Se me ocurre una observación a efectos de deshacerme de esa sensación que tengo de malestar al no compartir algunos puntos de la obra de quien me han pedido un comentario. Me explico: somos hombres libres, incluso con cierta capacidad de discernimiento. No somos de los que veneran libros sagrados, ni se inclinan ante sumos sacerdotes, no adoramos símbolos, ni rostros. Simplemente nos interesa nuestro tiempo, las ideas que lo recorren y aquellos que formulan ideas para rectificarlo. Quien suscribe estas líneas tiene el “corazón partío” en dos escuelas de pensamiento: el tradicionalismo evoliano y la “nouvelle droite”. A pesar de que Benoist haya publicado algún ensayo sobre Evola, e incluso las Éditions Copérnic dedicaran un volumen a su figura, ambos estilos de pensamiento son, en el mejor de los casos, paralelos y en absoluto convergentes. Para la “nouvelle droite”, la obra de Evola, considerada en su integralidad y no solamente en su parte política (Los hombres y las ruinas y El fascismo visto desde la derecha), sería una forma de “pensamiento mágico”. Para Evola, la “nouvelle droite” no pasaría de ser una forma de modernidad atenuada, pero modernidad al fin y al cabo. Solamente las “sectas” excomulgan a quienes no piensan como ellos. Y no se puede reprochar que algunos lectores de Benoist o de Evola,  se hayan excomulgado unos a otros.

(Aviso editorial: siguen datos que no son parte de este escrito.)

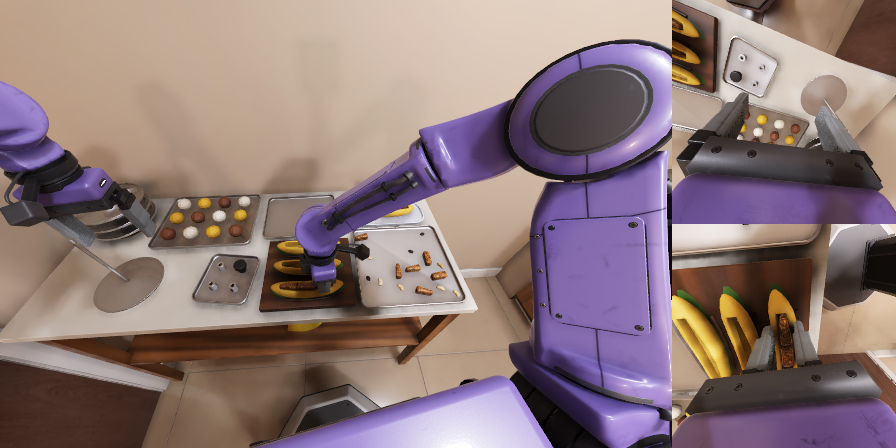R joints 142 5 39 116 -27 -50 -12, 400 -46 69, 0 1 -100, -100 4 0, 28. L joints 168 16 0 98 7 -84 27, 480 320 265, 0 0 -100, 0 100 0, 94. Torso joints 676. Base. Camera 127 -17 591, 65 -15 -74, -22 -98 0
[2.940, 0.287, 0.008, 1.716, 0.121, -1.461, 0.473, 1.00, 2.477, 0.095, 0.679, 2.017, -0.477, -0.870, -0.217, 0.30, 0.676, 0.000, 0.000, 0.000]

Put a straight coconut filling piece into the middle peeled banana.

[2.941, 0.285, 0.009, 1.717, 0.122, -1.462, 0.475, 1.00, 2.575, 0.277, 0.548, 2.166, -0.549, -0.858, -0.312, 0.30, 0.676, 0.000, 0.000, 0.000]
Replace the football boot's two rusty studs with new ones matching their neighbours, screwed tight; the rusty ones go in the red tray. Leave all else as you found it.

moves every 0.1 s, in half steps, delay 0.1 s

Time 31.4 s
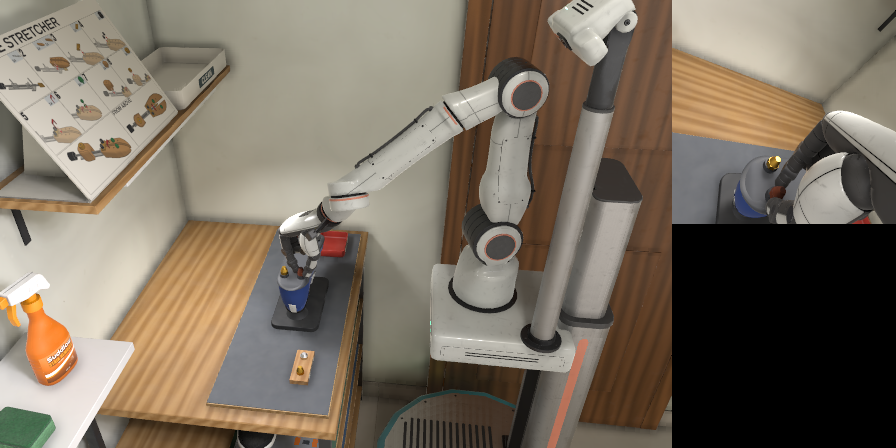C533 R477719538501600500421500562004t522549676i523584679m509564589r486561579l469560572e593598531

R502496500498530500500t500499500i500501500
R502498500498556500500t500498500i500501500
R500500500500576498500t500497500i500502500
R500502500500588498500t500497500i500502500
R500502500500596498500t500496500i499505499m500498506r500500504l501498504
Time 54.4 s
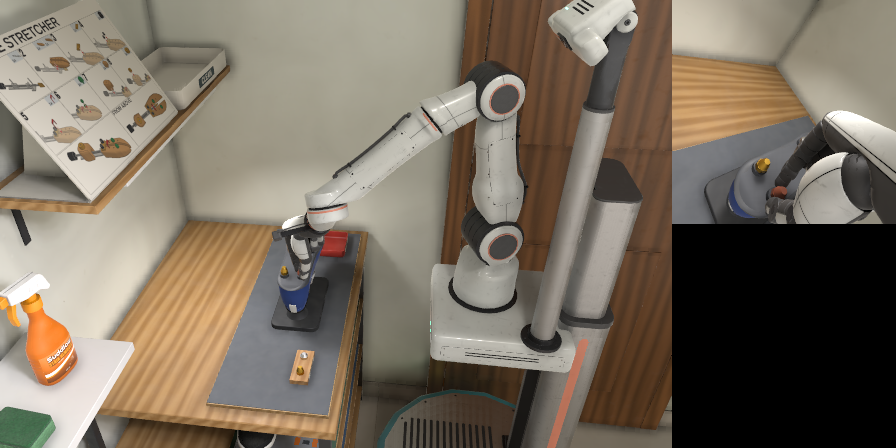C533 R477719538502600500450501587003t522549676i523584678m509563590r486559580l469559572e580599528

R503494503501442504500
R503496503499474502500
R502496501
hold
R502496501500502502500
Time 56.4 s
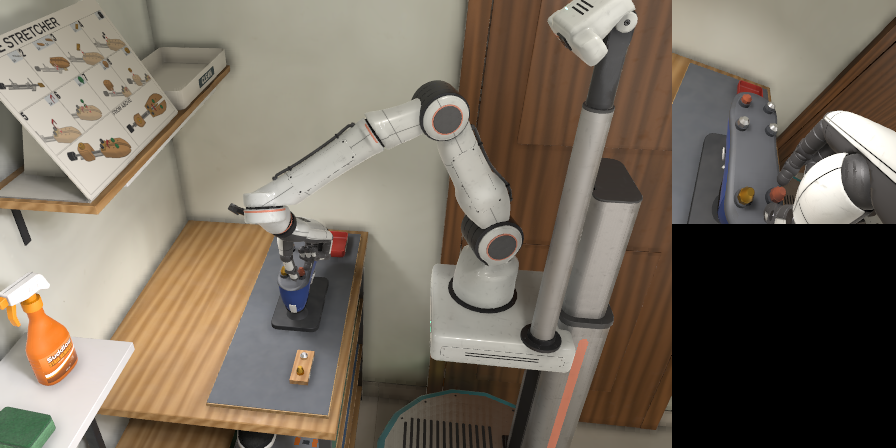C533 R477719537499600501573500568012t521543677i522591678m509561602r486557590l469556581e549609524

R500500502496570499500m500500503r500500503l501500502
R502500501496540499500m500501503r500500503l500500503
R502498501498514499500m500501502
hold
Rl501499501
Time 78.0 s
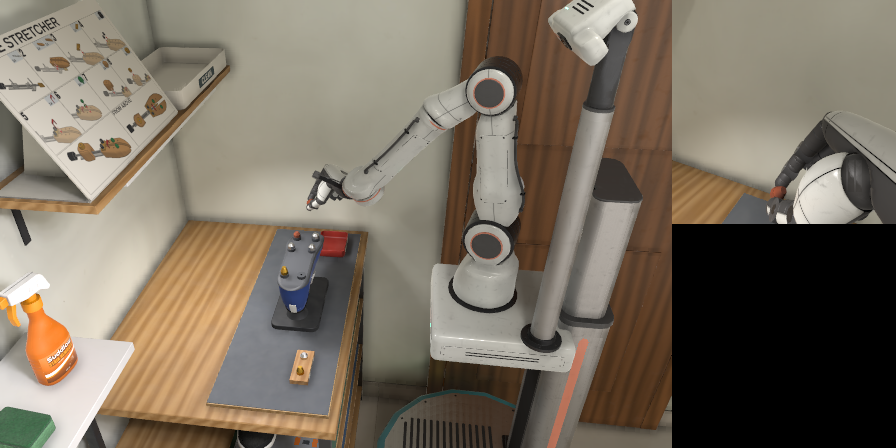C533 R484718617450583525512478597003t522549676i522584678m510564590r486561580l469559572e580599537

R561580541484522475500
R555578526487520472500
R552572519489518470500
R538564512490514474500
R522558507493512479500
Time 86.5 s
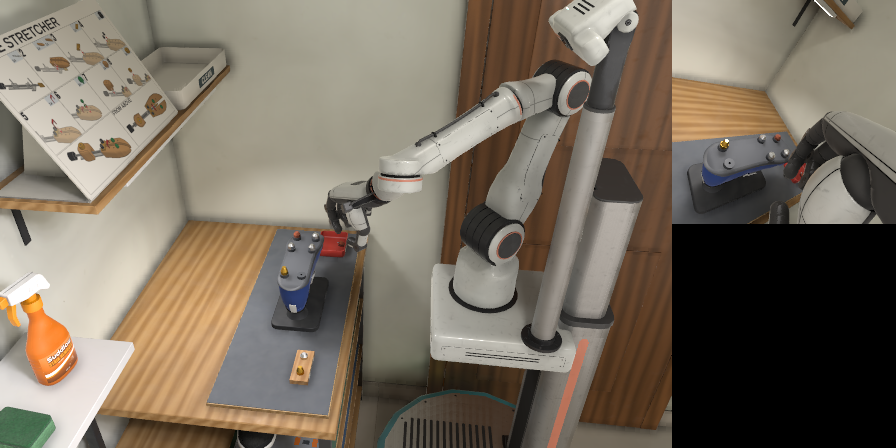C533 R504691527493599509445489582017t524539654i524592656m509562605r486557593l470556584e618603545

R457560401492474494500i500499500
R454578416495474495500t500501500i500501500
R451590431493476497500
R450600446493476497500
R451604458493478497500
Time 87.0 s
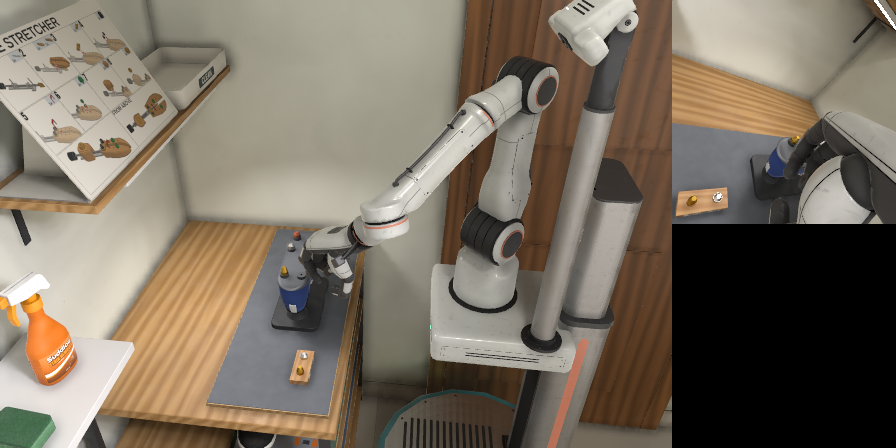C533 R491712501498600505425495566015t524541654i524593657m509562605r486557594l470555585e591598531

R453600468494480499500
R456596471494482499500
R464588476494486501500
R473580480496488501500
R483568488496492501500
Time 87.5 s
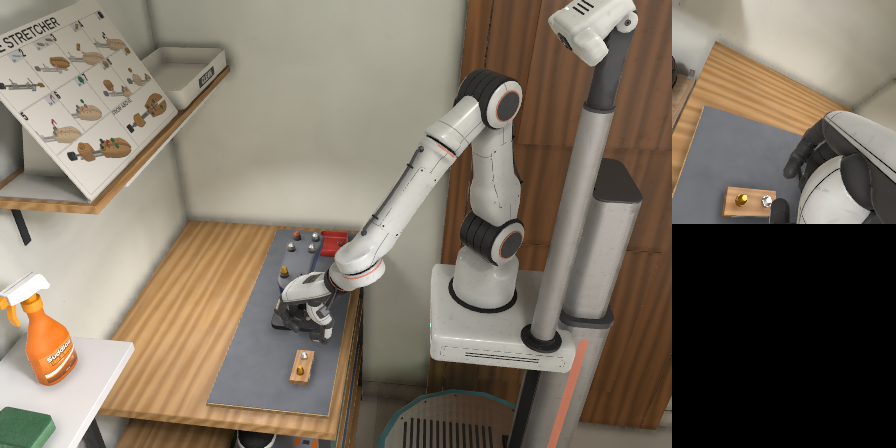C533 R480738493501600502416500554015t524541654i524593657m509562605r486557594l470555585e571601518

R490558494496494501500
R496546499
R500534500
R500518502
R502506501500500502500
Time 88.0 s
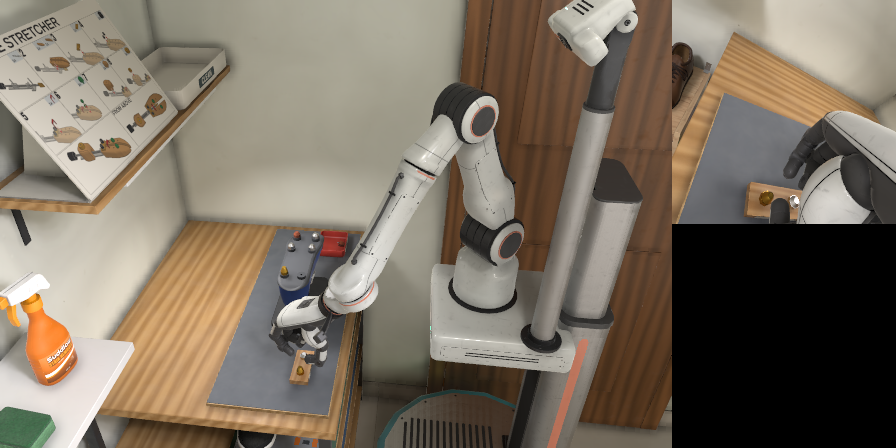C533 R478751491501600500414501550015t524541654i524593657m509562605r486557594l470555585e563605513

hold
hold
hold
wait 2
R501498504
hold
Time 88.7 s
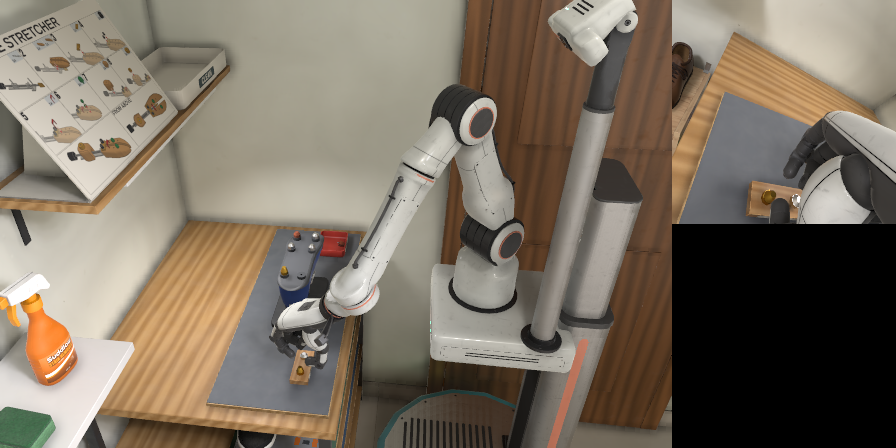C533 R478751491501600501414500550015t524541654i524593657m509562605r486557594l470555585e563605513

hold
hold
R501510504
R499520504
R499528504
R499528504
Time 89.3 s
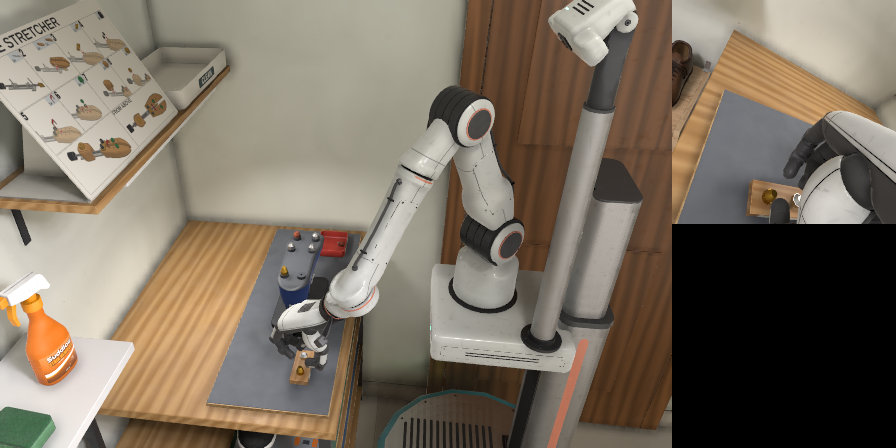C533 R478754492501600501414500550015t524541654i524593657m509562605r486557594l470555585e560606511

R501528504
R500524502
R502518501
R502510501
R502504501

A este respecto y en lo personal, creo que un tren es mucho más seguro que un mono–rail. Avanzar sobre dos vías en la crítica a la modernidad, permite una mayor visión de lo que rodea. Y en este viaje en la noche oscura, ocasionalmente, se perciben islas de claridad tanto en el lado del pensamiento de Benoist como en el de Evola. Sentiría que me faltan instrumentos de análisis y comportamiento (de “estilo”) si tuviera que renunciar a alguno de estos dos raíles, pero también es cierto que sería imposible asumir a ambos en su integridad, sin caer en contradicciones.

Una de las obras de Evola tiene un título evocador (aparte de la riqueza de los ensayos que contiene): El arco y la maza. El título, en cualquier caso, es opaco si se hace abstracción de la utilidad de cada una de estas armas: el arco sirve para abatir objetivos lejanos, la maza para golpear lo que está próximo. Me armo con el pensamiento evoliano cuando intento entender el pasado más remoto y percibir el futuro lejano de nuestra civilización. Tiendo a armarme con los análisis de Benoist, especialmente en temas más inmediatos (la ecología, la crítica al neo–liberalismo o a la conspiranoia, apreciaciones sobre política internacional, sobre la evaluación de los distintos movimientos culturales, sobre nuevas corrientes, etc.). Y, finalmente, en lo que se refiere al “estilo” (Benoist utilizaba en los 70 aquella frase rotunda de “el estilo es la vida”), creo que ambos van por la misma dirección, si bien Evola insiste en algo precioso, la necesidad de una introspección y un viaje a los estratos más profundos de nuestro ser (la tradición ofrece vehículos suficientes para quien quiera realizar tal viaje), pero el modelo humano que proponen ambos autores no difiere.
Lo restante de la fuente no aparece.